Дилемма гиперэкстензии — Cirque Physio — доктор Дженнифер Крейн

На фото выше; красивая Кэти Мэй

Линии… ГОРЯЧАЯ тема в цирковом мире, и это то, о чем мы ВСЕМ заботимся! Если ваши колени не полностью выпрямлены или едва выпрямлены, вы, вероятно, выполняете БЕСКОНЕЧНЫЙ квест по уничтожению микроизгиба.Но как насчет тех из нас, у кого колени проходят… прямо? Если у вас ЕСТЬ гиперэкстензия, вы можете почувствовать себя заряженным пистолетом … трудно понять, как с ним обращаться … это плохо? Это хорошо? Что ты с этим делаешь?!

Это огромная проблема в исполнительском искусстве: Наша эстетика «красоты» часто определяется красивыми линиями — плоские или чрезмерные трещины, красивый носок, высокие своды и колени, которые, по крайней мере, прямые, и надеюсь, чрезмерно расширенный… (надеюсь, вы уловили сарказм в этом слове «надеюсь»)…
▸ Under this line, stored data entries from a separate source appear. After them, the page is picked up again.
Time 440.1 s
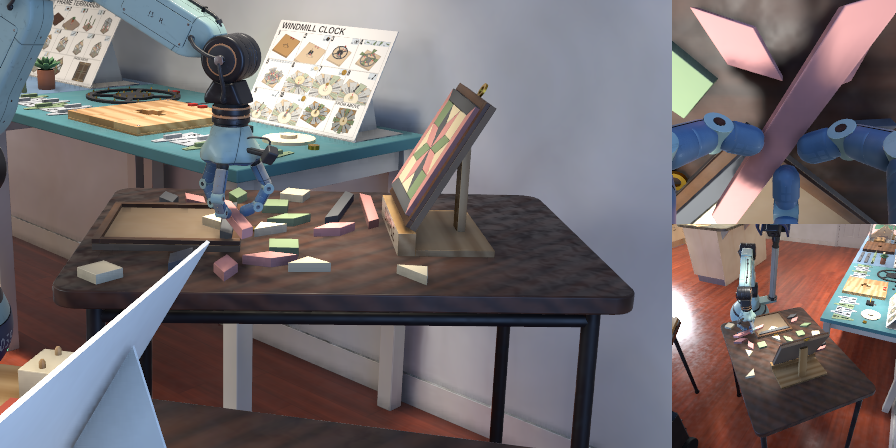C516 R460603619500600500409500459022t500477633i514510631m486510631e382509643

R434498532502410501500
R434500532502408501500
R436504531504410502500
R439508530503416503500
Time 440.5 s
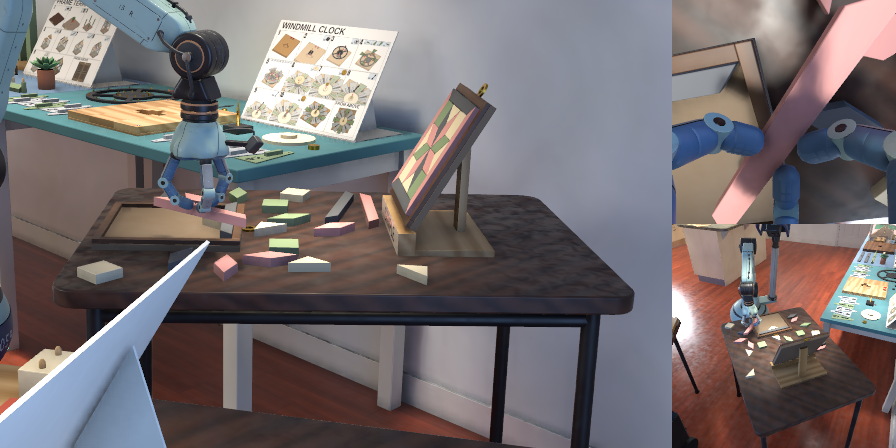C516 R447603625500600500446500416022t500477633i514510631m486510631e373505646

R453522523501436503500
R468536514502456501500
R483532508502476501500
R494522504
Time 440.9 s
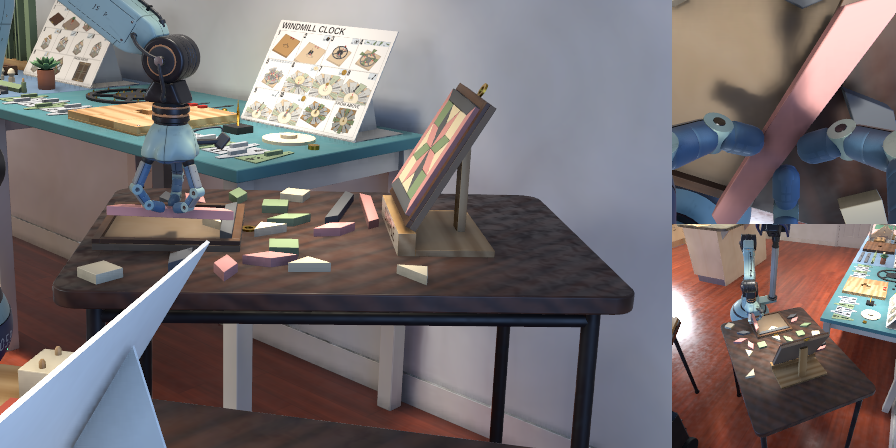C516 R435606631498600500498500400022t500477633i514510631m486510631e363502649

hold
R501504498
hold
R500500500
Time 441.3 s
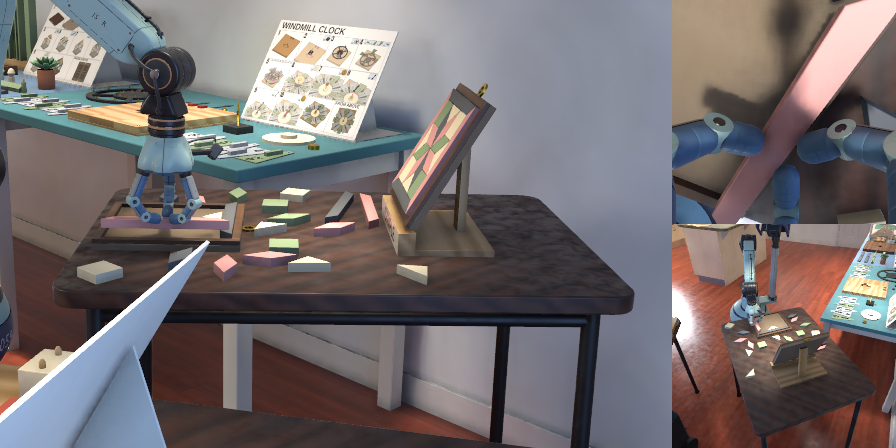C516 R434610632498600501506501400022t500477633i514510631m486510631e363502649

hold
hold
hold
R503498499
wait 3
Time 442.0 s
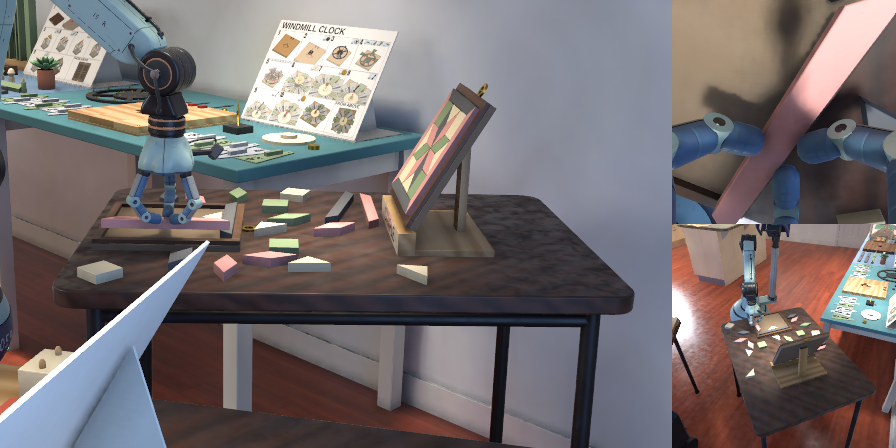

Многие поставщики спортивной медицины говорят нам, что гиперэкстензия — ПЛОХО, и вам следует избегать ее любой ценой.Затем они просовывают голову в пресловутый песок и просто игнорируют его (и вас), надеясь, что он (и вы) уйдете. Тем не менее, мир цирка говорит нам, что гиперэкстензия — это прекрасно, и что вы должны НАПРАВЛЯТЬСЯ. Так что правда ?! В этом посте мы исследуем биомеханику гиперэкстензии, ее влияние на здоровье колена и обсудим несколько способов безопасного и ответственного решения этой проблемы.

Генетическая предрасположенность к подвижности

Говоря очень, ОЧЕНЬ широко, на генетическом уровне есть две категории мобильности: люди, склонные к гипермобильности, и люди, которые этого не делают.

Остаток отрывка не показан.